Most of the artists who participate are from Maine—Boothbay, Searsport, Brooklin, Bristol—but others come from farther away, drawn by the company and the setting: the cove, its headlands and the islands beyond.

“They come together just to be outside and to paint for a day. It’s a wonderful thing,” said McIntyre.

The weather can be unpredictable but, rain or shine, the artists always find something to paint. Many come every year, others just once, having seen the announcement on the Oil Painters of America website. They come to paint and to visit with new and old friends, to chat and create, create and chat. Some deliberately set up next to a companion, others stay separate. Newcomer or old-timer, they all speak of Corinne McIntyre with great affection.

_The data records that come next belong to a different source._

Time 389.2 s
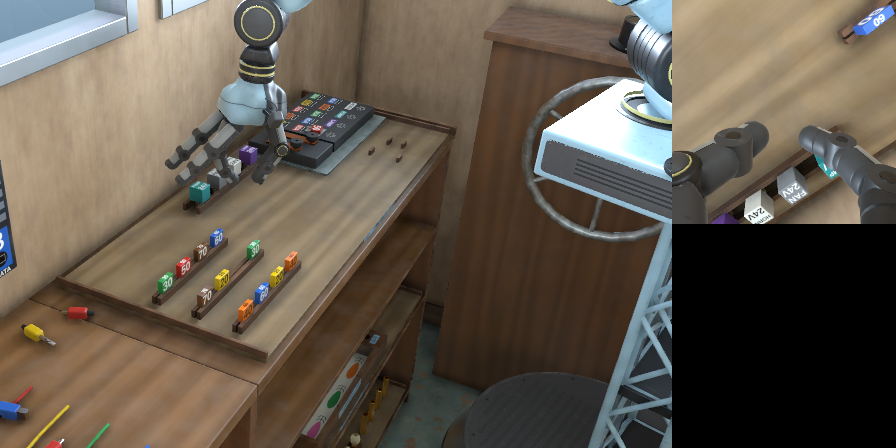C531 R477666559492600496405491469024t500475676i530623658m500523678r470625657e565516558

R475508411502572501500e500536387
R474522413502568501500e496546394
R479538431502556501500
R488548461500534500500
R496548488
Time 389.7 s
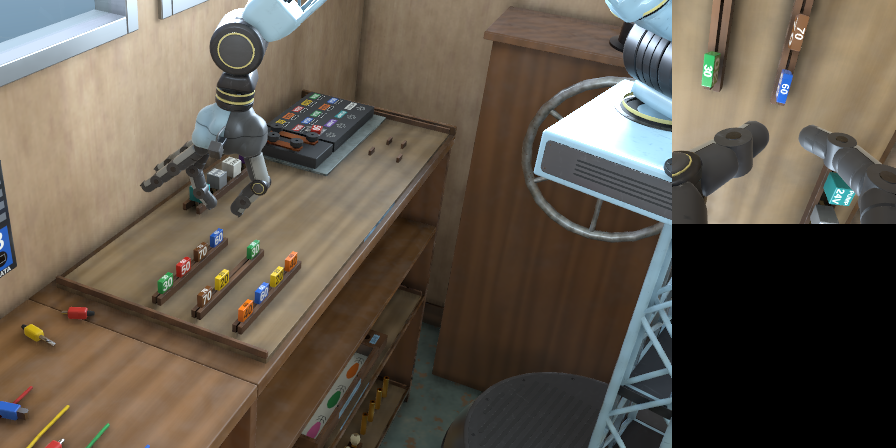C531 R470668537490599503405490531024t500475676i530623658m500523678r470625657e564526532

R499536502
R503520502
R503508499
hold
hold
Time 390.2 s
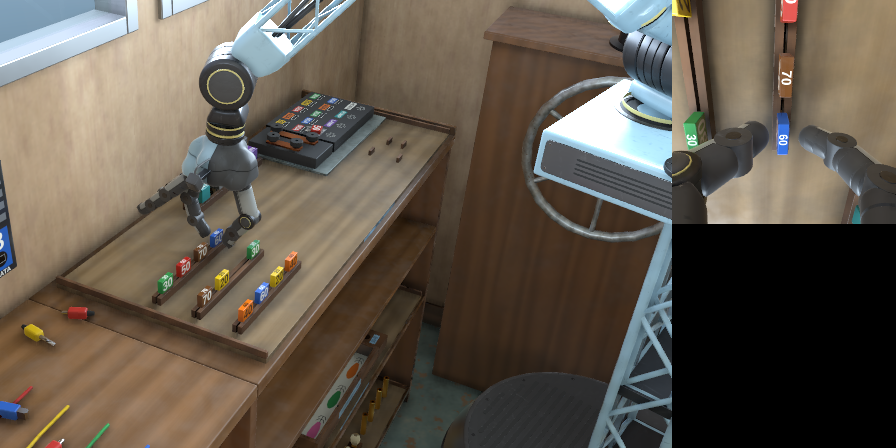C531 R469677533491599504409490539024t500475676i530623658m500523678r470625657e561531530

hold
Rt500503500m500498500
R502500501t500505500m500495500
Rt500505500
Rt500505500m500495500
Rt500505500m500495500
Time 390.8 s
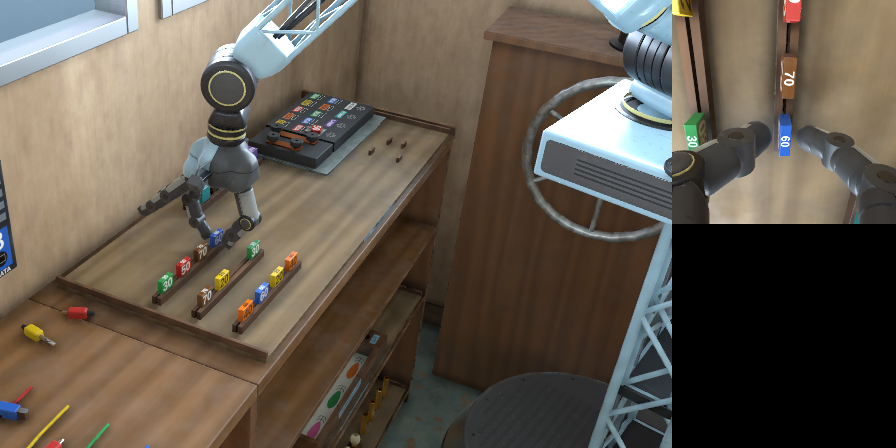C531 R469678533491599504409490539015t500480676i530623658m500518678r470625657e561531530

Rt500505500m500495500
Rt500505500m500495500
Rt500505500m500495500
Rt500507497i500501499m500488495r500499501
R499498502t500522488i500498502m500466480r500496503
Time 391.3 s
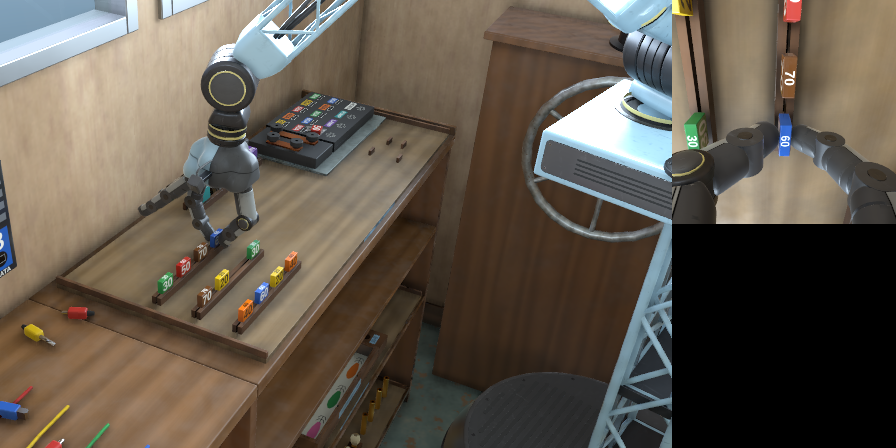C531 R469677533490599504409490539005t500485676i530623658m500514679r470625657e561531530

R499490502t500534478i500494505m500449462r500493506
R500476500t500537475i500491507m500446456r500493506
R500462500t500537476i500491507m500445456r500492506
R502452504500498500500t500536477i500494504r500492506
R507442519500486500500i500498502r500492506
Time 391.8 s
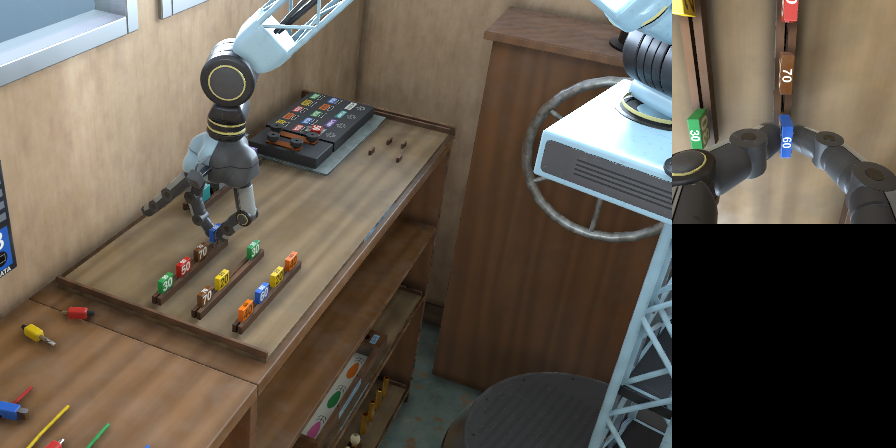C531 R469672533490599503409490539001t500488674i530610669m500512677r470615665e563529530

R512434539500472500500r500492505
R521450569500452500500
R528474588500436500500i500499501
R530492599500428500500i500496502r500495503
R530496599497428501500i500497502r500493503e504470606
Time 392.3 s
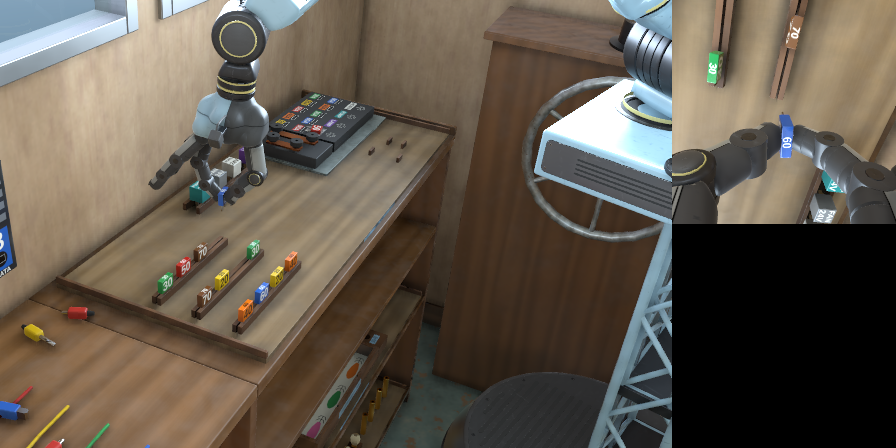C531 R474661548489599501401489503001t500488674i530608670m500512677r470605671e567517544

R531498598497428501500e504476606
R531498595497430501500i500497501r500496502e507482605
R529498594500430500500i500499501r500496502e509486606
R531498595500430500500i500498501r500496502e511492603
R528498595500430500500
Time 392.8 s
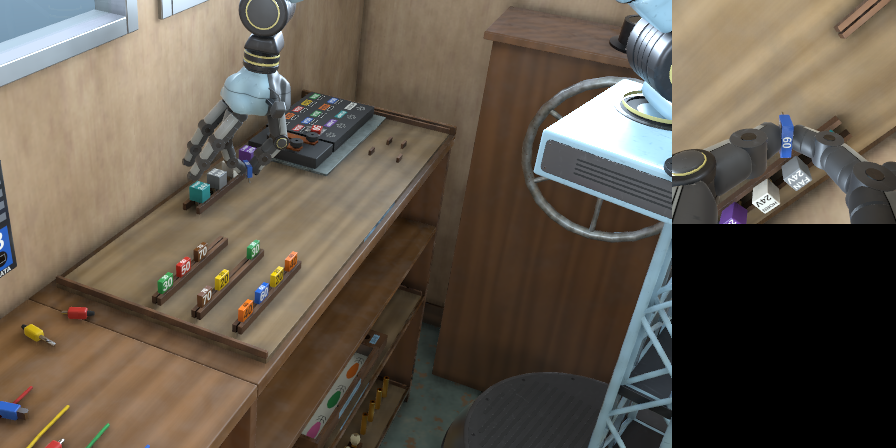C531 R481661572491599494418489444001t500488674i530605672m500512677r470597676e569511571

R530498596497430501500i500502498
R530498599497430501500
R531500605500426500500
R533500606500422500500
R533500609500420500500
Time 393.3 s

“She’s amazing,” said Fran Scannell, “She’s been painting all her life. She just never stops. And she does everything—all her own framing, her computer graphics, printmaking, everything. It just amazes me and I love her dearly. Everybody loves her.”

McIntyre for her part, while she enjoys painting alone, also delights in the people she meets through her art. “They come from all over the world, they stay for a while, they leave happy,” she said. “I’m a lucky woman.” 


Jenny Bennett lives with her daughter in Southport, Maine.